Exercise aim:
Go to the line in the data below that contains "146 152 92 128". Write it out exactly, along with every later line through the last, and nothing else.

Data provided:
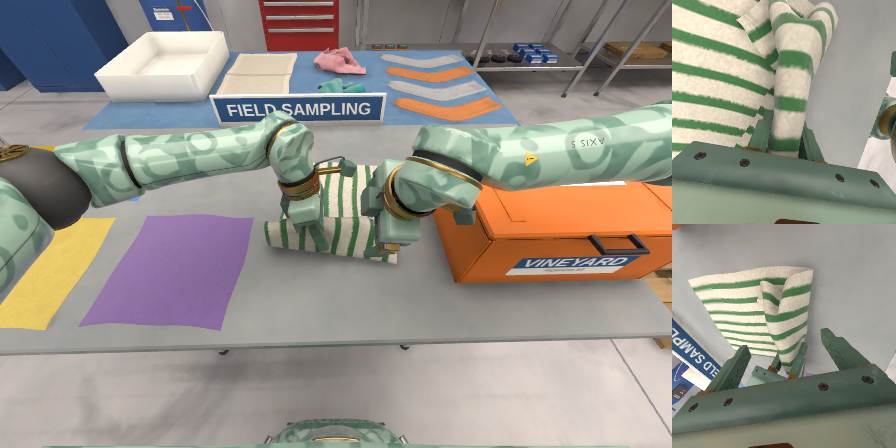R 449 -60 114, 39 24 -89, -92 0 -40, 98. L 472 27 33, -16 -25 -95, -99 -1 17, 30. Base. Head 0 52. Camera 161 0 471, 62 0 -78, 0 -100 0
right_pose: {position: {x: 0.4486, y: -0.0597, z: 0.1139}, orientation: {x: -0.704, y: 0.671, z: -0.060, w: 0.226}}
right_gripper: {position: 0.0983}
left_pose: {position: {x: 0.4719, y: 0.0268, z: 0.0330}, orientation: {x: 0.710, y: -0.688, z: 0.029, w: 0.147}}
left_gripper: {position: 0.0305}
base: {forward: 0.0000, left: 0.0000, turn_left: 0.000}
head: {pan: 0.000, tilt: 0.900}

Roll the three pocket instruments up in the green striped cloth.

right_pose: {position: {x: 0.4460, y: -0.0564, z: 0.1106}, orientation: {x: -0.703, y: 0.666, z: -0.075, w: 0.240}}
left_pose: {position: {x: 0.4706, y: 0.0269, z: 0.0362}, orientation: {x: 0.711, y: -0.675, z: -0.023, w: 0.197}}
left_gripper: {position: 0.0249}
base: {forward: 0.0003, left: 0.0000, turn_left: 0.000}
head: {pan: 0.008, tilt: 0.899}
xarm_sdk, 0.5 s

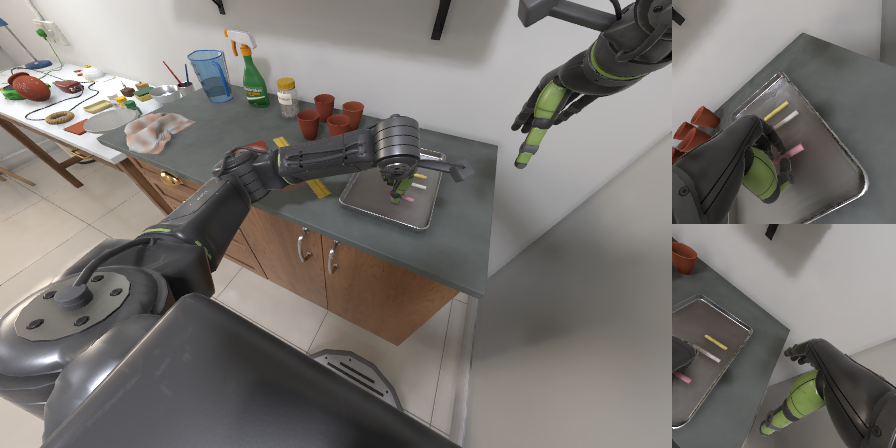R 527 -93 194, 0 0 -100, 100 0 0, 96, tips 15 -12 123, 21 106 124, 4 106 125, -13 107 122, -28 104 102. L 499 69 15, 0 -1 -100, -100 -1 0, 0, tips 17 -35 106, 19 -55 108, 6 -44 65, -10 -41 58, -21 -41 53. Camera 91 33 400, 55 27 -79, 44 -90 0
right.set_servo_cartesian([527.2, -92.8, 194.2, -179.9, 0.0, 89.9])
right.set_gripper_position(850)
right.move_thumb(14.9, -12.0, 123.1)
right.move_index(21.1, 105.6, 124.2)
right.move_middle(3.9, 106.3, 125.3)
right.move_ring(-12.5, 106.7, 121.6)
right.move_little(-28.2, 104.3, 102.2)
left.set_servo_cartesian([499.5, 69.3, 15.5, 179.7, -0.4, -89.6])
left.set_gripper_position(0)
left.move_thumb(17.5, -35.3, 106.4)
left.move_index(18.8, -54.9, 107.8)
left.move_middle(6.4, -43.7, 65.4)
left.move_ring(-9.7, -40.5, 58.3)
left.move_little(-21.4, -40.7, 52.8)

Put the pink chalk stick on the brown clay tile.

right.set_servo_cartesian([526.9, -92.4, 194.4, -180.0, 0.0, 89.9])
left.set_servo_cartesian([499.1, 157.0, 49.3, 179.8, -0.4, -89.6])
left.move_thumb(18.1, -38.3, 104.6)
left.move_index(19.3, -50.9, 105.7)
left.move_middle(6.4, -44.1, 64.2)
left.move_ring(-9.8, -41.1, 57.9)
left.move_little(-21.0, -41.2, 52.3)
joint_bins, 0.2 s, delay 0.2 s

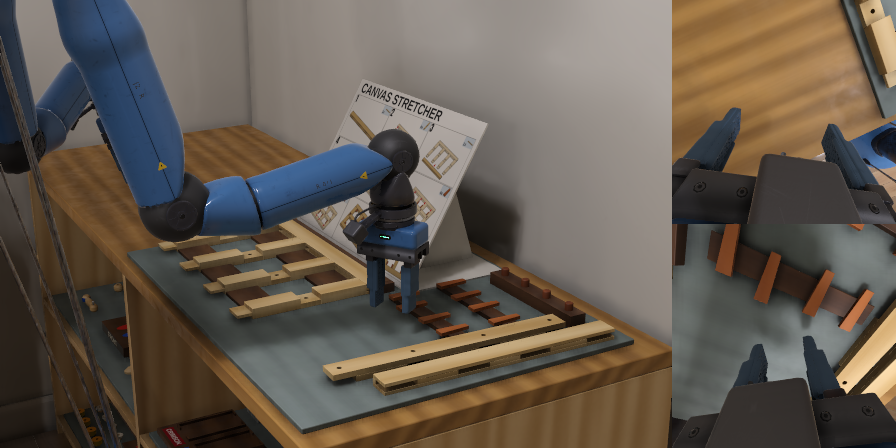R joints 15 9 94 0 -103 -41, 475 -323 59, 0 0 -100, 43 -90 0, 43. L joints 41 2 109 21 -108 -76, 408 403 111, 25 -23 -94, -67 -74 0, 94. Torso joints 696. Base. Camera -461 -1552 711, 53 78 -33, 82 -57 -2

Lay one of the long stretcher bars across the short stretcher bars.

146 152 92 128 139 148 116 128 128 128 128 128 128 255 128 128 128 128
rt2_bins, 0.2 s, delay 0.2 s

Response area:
146 152 92 128 139 148 116 128 128 128 128 128 128 255 128 128 128 128
rt2_bins, 0.2 s, delay 0.2 s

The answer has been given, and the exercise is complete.